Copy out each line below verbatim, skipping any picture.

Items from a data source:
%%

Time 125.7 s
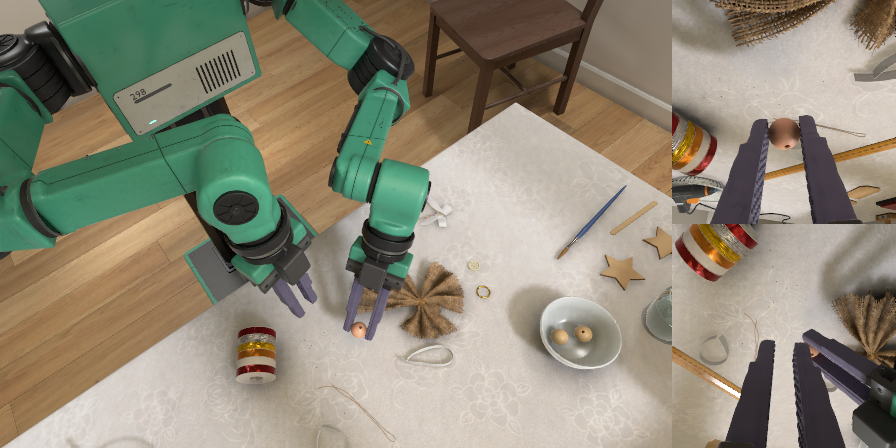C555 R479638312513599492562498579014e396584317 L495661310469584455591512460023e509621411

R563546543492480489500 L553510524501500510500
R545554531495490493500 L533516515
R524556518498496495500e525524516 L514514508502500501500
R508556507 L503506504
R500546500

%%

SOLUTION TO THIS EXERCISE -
Time 125.7 s
C555 R479638312513599492562498579014e396584317 L495661310469584455591512460023e509621411

R563546543492480489500 L553510524501500510500
R545554531495490493500 L533516515
R524556518498496495500e525524516 L514514508502500501500
R508556507 L503506504
R500546500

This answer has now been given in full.